When I look at the food and beverage market, I see two markets – global companies with strong brands and smaller, innovative companies targeting segments in health foods and other high growth categories. With global food and beverage companies wielding so much power, smaller players need to be smarter – strategically, operationally, financially – to succeed.

“Coca-Cola is the perfect business because it has this gigantic durable competitive advantage, or moat, which gives it predictable cash flow.”

Charlie Munger Berkshire Hathaway

Coke has spent the better part of a century building a dominant brand, but the good news is your protective barrier doesn’t have to take decades to build or involve a secret formula…it often comes from the executing the everyday parts of your business – excellence in operations, superb customer service, sound financial management, and diversifying your customer base. Executing on these basics leads to enhanced performance that will build your moat and result in an attractive valuation if you decide to exit the business in the future.

In this post we encourage you to assess your business from the outside in – how do others in your industry view you – your competitors, partners, vendors, your customers, and potential acquirers. Next month, we’ll follow up with a closer look at the internal operations supporting your position.

Influence what others see: Be a proactive storyteller
Every business has a story – a past, a present, and a future. Showcase what you have accomplished and highlight where you are going.

  • Don’t keep your success a secret. Tell your story of a consistent track record of profitable growth or the depth of your management team. Spreading your story can lead to further success, new customers, better vendor relationships, and attract potential acquirers.
  • Articulate your growth plan so it speaks to your audience, whether it be your partners, employees, the bank, new customers, or a potential acquirer.

What makes your story not a “me-too?” For the founder & chef behind a successful veggieburger company, her “before the bandwagon” timing and her focus on taste were critical to her success.
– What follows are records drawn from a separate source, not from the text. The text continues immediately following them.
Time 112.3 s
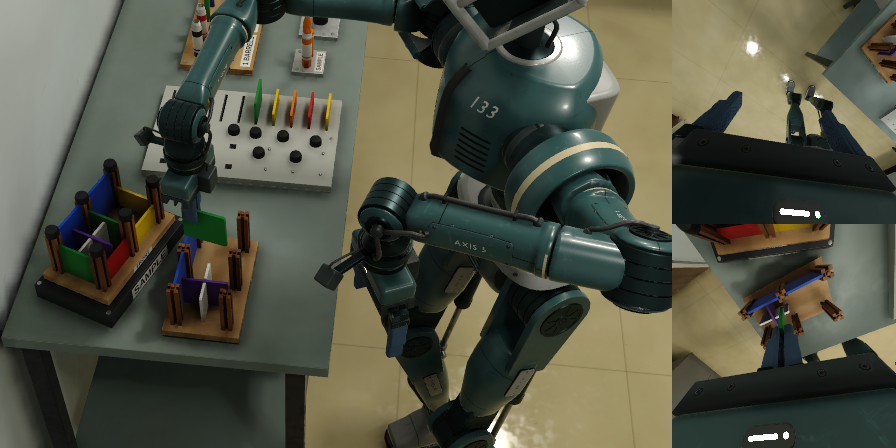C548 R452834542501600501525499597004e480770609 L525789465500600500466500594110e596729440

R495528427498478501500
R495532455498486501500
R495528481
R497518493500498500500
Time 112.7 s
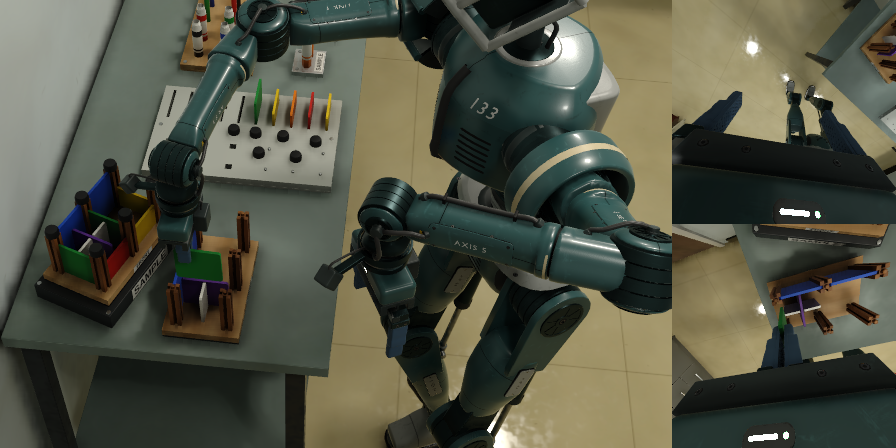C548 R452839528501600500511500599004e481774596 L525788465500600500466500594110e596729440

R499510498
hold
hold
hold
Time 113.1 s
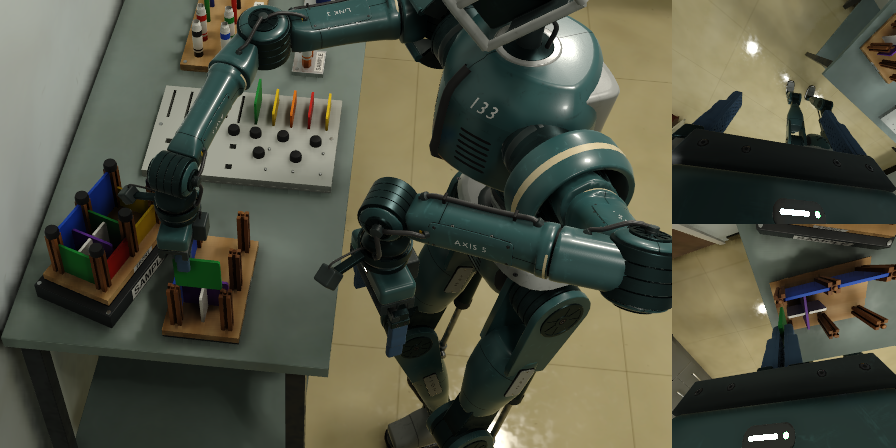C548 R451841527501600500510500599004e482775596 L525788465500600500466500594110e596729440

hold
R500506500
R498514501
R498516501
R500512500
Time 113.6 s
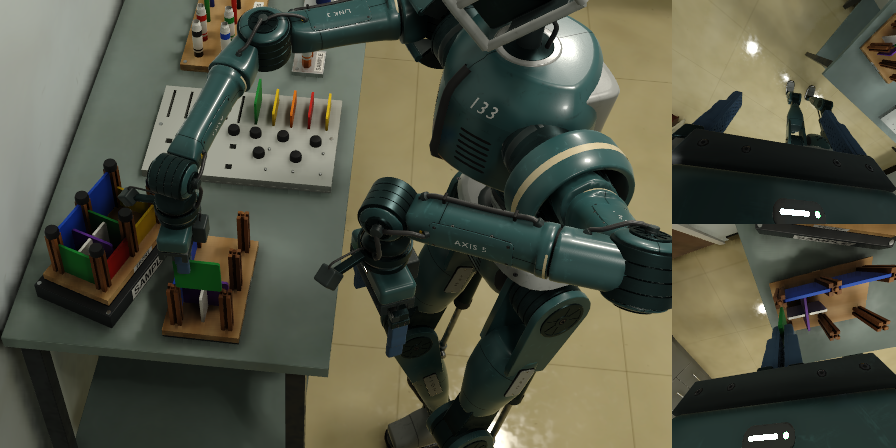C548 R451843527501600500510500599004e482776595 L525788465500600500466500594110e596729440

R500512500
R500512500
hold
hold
The “true veggieburger”: ahead of the curve with both health and taste

Developed in the early 2000s by a mom/chef as a burger alternate (not a “fake meat”), the company developed a “true veggieburger” packed with grains and vegetables. While it was healthy, the key was it tasted really good. Customers began to spread the word and their customer base expanded beyond vegetarians and vegans to a broad range of customers. The company took note, but before they lauded their success, they laid out a plan to add new flavor profiles and line up contract manufacturing. Once they were poised for growth, they spread the word of their success to potential customers.

They gained regional distribution with UNFI and regional Whole Foods stores. Regional expansion on the East coast gave way to national distribution with Whole Foods, a rollout with Kroger, and recognition from industry leaders such as Mars.

Other veggieburgers continued to hit the market, but none compared to the company’s ingredients or flavors. The owner continues to tell her story about the company that is putting “plant” back into plant-based, and the company has experienced continued success and fended off the recent surge in plant-based “meats”.

Your products and services must be great, of course. But an engaging story helps make them memorable beyond the experience. Write it down. Articulate it. Share it.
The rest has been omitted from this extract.